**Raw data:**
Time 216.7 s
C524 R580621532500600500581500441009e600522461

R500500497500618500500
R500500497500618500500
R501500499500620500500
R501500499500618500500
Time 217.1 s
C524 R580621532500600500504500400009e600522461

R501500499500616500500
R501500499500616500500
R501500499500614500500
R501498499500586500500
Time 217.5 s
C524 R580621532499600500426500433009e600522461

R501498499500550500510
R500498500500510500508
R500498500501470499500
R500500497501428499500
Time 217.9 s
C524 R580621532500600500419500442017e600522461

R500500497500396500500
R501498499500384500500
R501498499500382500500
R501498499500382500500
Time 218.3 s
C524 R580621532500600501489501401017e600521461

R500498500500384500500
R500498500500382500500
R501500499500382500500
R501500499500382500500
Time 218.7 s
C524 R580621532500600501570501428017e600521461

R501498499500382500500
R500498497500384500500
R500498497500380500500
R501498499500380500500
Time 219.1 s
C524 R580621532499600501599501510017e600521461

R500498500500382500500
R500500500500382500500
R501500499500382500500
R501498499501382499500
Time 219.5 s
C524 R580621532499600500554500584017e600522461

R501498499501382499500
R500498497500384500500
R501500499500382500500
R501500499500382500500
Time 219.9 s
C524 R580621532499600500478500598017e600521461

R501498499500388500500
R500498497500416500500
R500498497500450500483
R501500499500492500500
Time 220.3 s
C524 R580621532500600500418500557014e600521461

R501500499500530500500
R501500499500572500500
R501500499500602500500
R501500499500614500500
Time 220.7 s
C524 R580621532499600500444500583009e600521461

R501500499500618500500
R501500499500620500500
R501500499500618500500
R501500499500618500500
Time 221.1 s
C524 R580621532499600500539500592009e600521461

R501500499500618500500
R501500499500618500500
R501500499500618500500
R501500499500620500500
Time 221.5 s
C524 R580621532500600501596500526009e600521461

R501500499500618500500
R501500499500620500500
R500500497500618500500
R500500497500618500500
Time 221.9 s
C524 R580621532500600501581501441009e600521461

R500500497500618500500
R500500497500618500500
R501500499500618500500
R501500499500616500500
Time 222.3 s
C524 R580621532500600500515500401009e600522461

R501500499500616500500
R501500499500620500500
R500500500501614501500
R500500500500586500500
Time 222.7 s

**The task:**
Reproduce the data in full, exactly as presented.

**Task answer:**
Time 216.7 s
C524 R580621532500600500581500441009e600522461

R500500497500618500500
R500500497500618500500
R501500499500620500500
R501500499500618500500
Time 217.1 s
C524 R580621532500600500504500400009e600522461

R501500499500616500500
R501500499500616500500
R501500499500614500500
R501498499500586500500
Time 217.5 s
C524 R580621532499600500426500433009e600522461

R501498499500550500510
R500498500500510500508
R500498500501470499500
R500500497501428499500
Time 217.9 s
C524 R580621532500600500419500442017e600522461

R500500497500396500500
R501498499500384500500
R501498499500382500500
R501498499500382500500
Time 218.3 s
C524 R580621532500600501489501401017e600521461

R500498500500384500500
R500498500500382500500
R501500499500382500500
R501500499500382500500
Time 218.7 s
C524 R580621532500600501570501428017e600521461

R501498499500382500500
R500498497500384500500
R500498497500380500500
R501498499500380500500
Time 219.1 s
C524 R580621532499600501599501510017e600521461

R500498500500382500500
R500500500500382500500
R501500499500382500500
R501498499501382499500
Time 219.5 s
C524 R580621532499600500554500584017e600522461

R501498499501382499500
R500498497500384500500
R501500499500382500500
R501500499500382500500
Time 219.9 s
C524 R580621532499600500478500598017e600521461

R501498499500388500500
R500498497500416500500
R500498497500450500483
R501500499500492500500
Time 220.3 s
C524 R580621532500600500418500557014e600521461

R501500499500530500500
R501500499500572500500
R501500499500602500500
R501500499500614500500
Time 220.7 s
C524 R580621532499600500444500583009e600521461

R501500499500618500500
R501500499500620500500
R501500499500618500500
R501500499500618500500
Time 221.1 s
C524 R580621532499600500539500592009e600521461

R501500499500618500500
R501500499500618500500
R501500499500618500500
R501500499500620500500
Time 221.5 s
C524 R580621532500600501596500526009e600521461

R501500499500618500500
R501500499500620500500
R500500497500618500500
R500500497500618500500
Time 221.9 s
C524 R580621532500600501581501441009e600521461

R500500497500618500500
R500500497500618500500
R501500499500618500500
R501500499500616500500
Time 222.3 s
C524 R580621532500600500515500401009e600522461

R501500499500616500500
R501500499500620500500
R500500500501614501500
R500500500500586500500
Time 222.7 s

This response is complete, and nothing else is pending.